Blameless Post-mortems: When things break (and they will), the goal is to learn, not to blame. A good post-mortem focuses on systemic failures (“Why did our alerting system fail to detect this sooner?”) not individual mistakes (“Why did Bob push that commit?”).
Actionable Alerts with Runbooks: Every single alert that can wake a human up needs a corresponding runbook. It should explain the likely impact, where to look first, and common remediation steps.

Compare this bad alert…

{
  "alert": "CPU > 90% on prod-db-01",
  "severity": "CRITICAL"
}

…to this good alert:

{
  "alert": "P99 Checkout API latency > 750ms",
  "severity": "CRITICAL",
  "impact": "Users may be unable to complete purchases. Potential revenue loss.",
  "slo_status": "Error budget for 'checkout_api' is burning 10x faster than normal.",
  "runbook": "https://wiki.techresolve.net/runbooks/checkout-api-latency"
}

Solution 3: The ‘Nuclear’ Option

What if management says no to everything? No money, no phone, just “do it, it’s part of your job.” You have a choice to make. The ‘Nuclear’ Option is a last resort, and it’s about setting hard, professional boundaries.

It sounds like this:

“I understand the business need for 24/7 coverage. However, being on-call is a significant responsibility that extends beyond my standard job description and hours. I am happy to participate in a rotation once we have a formal, written policy in place that includes fair compensation and clear guidelines. Until then, I will continue to be available to address critical issues during my normal working hours.”

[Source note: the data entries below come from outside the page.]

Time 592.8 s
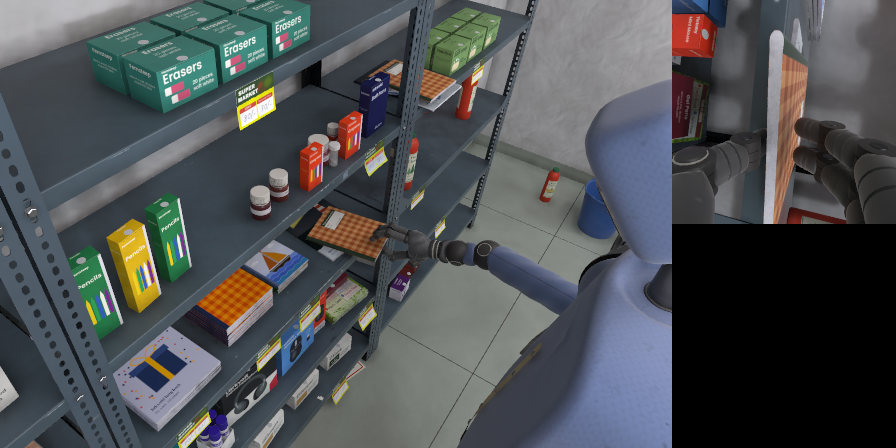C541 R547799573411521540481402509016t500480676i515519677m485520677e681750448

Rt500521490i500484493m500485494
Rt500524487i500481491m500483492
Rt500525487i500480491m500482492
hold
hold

This is a high-risk, high-reward move. In a toxic workplace, it might get you labeled as “not a team player” or worse. In a healthy workplace, it can be the catalyst that forces management to take the issue seriously. You are not refusing to work; you are refusing to be exploited. Sometimes, the most powerful tool you have is your willingness to protect your own time and well-being. And if the company can’t respect that, well, there are a lot of other companies out there hiring.

Topic	Bare Minimum	Sustainable Culture	What to Avoid
Compensation	Weekly Stipend + Hourly Pay	Fair Stipend + Time-off-in-lieu	“It’s part of your salary.”
Equipment	Company-provided Phone & Plan	Company Phone + Laptop	“Just use your personal phone.”
Alerting	Defined Escalation Path	SLO-based, Actionable Alerts	“Page on every CPU spike.”
Process	Clear Schedule	Blameless Post-mortems	“Figure it out as you go.”